Now I simply save the model and then I load it into a new object.

torch::save(model_from_torchvision, "savedmodel.pt");

AlexNet model_tmp;
torch::load(model_tmp, "savedmodel.pt");

But model_tmp structure is not the modified one but the original one (with 1000 nodes in the output layer).

AlexNetImpl(
  (features): torch::nn::Sequential(
    (0): torch::nn::Conv2d(3, 64, kernel_size=[11, 11], stride=[4, 4], padding=[2, 2])
    (1): torch::nn::Functional()
    (2): torch::nn::Functional()
    (3): torch::nn::Conv2d(64, 192, kernel_size=[5, 5], stride=[1, 1], padding=[2, 2])
    (4): torch::nn::Functional()
    (5): torch::nn::Functional()
    (6): torch::nn::Conv2d(192, 384, kernel_size=[3, 3], stride=[1, 1], padding=[1, 1])
    (7): torch::nn::Functional()
    (8): torch::nn::Conv2d(384, 256, kernel_size=[3, 3], stride=[1, 1], padding=[1, 1])
    (9): torch::nn::Functional()
    (10): torch::nn::Conv2d(256, 256, kernel_size=[3, 3], stride=[1, 1], padding=[1, 1])
    (11): torch::nn::Functional()
    (12): torch::nn::Functional()
  )
  (classifier): torch::nn::Sequential(
    (0): torch::nn::Dropout(p=0.5, inplace=false)
    (1): torch::nn::Linear(in_features=9216, out_features=4096, bias=true)
    (2): torch::nn::Functional()
    (3): torch::nn::Dropout(p=0.5, inplace=false)
    (4): torch::nn::Linear(in_features=4096, out_features=4096, bias=true)
    (5): torch::nn::Functional()
    (6): torch::nn::Linear(in_features=4096, out_features=1000, bias=true)
  )
)

Why could this be?
It seems that any change I make from outside the model is not persistent and it is lost after saving.
Thanks.

ptrblck · May 27, 2020, 7:47am

That’s interesting and it seems that maybe only the parameters were loaded? Although I would assume that this would raise an error, as you would have a shape mismatch in the last linear layer.

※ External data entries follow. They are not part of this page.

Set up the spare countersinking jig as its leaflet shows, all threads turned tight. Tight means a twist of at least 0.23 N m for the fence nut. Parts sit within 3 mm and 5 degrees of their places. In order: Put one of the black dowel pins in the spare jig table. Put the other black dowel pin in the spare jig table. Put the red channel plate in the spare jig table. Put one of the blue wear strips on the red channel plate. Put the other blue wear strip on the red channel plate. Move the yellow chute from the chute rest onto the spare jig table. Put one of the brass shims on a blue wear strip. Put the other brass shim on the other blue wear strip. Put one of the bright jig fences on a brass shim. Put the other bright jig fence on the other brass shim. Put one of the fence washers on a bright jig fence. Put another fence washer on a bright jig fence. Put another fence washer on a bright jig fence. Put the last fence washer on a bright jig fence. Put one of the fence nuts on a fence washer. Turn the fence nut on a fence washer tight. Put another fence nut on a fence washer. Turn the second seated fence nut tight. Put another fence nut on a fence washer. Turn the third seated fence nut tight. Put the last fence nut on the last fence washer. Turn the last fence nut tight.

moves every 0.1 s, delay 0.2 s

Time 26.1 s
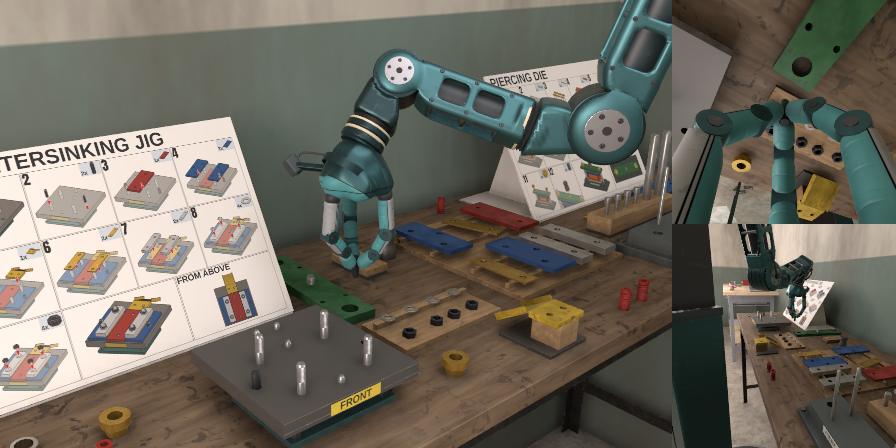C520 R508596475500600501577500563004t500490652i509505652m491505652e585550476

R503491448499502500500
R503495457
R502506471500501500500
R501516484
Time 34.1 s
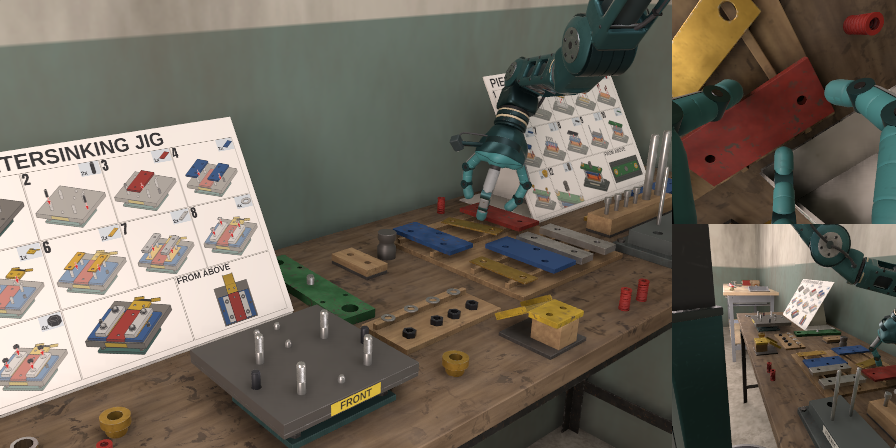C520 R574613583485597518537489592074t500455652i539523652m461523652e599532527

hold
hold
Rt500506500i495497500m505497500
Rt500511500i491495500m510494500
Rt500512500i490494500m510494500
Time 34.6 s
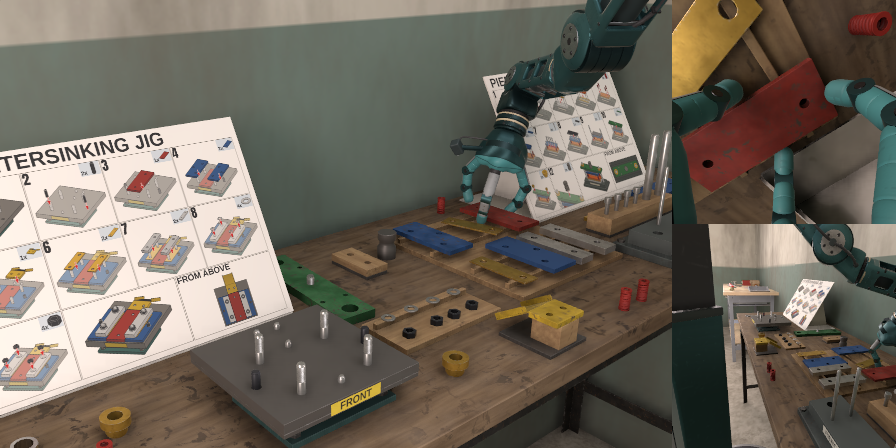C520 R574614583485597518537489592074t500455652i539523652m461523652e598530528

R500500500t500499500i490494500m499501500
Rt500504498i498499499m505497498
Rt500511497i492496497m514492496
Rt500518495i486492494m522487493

Note that I don’t use the C++ frontend for training, so I’m not sure how the serialization is working correctly and I usually just stick to the tests to see a proper usage.
However, I cannot find a comparable test for the fine-tuning use case.

I think @yf225 would know, what’s going on.